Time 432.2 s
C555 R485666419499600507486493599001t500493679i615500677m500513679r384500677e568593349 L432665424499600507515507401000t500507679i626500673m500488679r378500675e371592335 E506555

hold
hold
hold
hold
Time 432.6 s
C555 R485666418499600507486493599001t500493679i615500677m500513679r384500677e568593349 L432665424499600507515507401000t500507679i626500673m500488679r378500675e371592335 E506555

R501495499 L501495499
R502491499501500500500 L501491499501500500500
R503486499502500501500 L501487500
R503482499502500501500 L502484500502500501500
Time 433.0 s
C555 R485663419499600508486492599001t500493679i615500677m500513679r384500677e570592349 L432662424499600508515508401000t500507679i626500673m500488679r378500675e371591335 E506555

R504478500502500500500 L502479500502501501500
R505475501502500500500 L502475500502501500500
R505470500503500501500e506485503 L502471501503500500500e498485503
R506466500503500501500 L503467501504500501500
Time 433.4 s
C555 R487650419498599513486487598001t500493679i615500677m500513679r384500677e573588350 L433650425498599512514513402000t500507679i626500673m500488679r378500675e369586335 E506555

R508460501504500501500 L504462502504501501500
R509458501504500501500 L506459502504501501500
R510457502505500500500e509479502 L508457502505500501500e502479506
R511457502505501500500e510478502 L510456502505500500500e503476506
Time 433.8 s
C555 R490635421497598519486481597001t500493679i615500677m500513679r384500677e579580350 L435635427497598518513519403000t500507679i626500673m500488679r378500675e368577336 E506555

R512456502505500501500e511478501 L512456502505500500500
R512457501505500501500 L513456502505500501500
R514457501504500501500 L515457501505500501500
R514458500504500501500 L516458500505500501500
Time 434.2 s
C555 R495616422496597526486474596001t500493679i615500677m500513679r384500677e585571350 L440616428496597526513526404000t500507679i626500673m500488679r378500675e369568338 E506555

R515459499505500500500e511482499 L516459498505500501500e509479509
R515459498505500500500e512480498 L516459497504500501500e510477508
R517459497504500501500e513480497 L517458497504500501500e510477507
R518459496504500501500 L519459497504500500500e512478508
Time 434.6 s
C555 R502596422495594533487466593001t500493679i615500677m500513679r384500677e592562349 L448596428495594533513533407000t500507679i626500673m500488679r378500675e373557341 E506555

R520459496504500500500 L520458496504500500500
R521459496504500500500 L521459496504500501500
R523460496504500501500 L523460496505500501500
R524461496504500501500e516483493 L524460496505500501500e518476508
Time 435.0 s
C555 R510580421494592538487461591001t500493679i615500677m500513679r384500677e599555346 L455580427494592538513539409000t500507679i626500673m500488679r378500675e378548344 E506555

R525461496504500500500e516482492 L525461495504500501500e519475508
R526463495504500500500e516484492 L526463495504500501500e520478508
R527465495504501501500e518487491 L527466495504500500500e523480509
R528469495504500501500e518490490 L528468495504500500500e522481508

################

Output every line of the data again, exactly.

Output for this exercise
Time 432.2 s
C555 R485666419499600507486493599001t500493679i615500677m500513679r384500677e568593349 L432665424499600507515507401000t500507679i626500673m500488679r378500675e371592335 E506555

hold
hold
hold
hold
Time 432.6 s
C555 R485666418499600507486493599001t500493679i615500677m500513679r384500677e568593349 L432665424499600507515507401000t500507679i626500673m500488679r378500675e371592335 E506555

R501495499 L501495499
R502491499501500500500 L501491499501500500500
R503486499502500501500 L501487500
R503482499502500501500 L502484500502500501500
Time 433.0 s
C555 R485663419499600508486492599001t500493679i615500677m500513679r384500677e570592349 L432662424499600508515508401000t500507679i626500673m500488679r378500675e371591335 E506555

R504478500502500500500 L502479500502501501500
R505475501502500500500 L502475500502501500500
R505470500503500501500e506485503 L502471501503500500500e498485503
R506466500503500501500 L503467501504500501500
Time 433.4 s
C555 R487650419498599513486487598001t500493679i615500677m500513679r384500677e573588350 L433650425498599512514513402000t500507679i626500673m500488679r378500675e369586335 E506555

R508460501504500501500 L504462502504501501500
R509458501504500501500 L506459502504501501500
R510457502505500500500e509479502 L508457502505500501500e502479506
R511457502505501500500e510478502 L510456502505500500500e503476506
Time 433.8 s
C555 R490635421497598519486481597001t500493679i615500677m500513679r384500677e579580350 L435635427497598518513519403000t500507679i626500673m500488679r378500675e368577336 E506555

R512456502505500501500e511478501 L512456502505500500500
R512457501505500501500 L513456502505500501500
R514457501504500501500 L515457501505500501500
R514458500504500501500 L516458500505500501500
Time 434.2 s
C555 R495616422496597526486474596001t500493679i615500677m500513679r384500677e585571350 L440616428496597526513526404000t500507679i626500673m500488679r378500675e369568338 E506555

R515459499505500500500e511482499 L516459498505500501500e509479509
R515459498505500500500e512480498 L516459497504500501500e510477508
R517459497504500501500e513480497 L517458497504500501500e510477507
R518459496504500501500 L519459497504500500500e512478508
Time 434.6 s
C555 R502596422495594533487466593001t500493679i615500677m500513679r384500677e592562349 L448596428495594533513533407000t500507679i626500673m500488679r378500675e373557341 E506555

R520459496504500500500 L520458496504500500500
R521459496504500500500 L521459496504500501500
R523460496504500501500 L523460496505500501500
R524461496504500501500e516483493 L524460496505500501500e518476508
Time 435.0 s
C555 R510580421494592538487461591001t500493679i615500677m500513679r384500677e599555346 L455580427494592538513539409000t500507679i626500673m500488679r378500675e378548344 E506555

R525461496504500500500e516482492 L525461495504500501500e519475508
R526463495504500500500e516484492 L526463495504500501500e520478508
R527465495504501501500e518487491 L527466495504500500500e523480509
R528469495504500501500e518490490 L528468495504500500500e522481508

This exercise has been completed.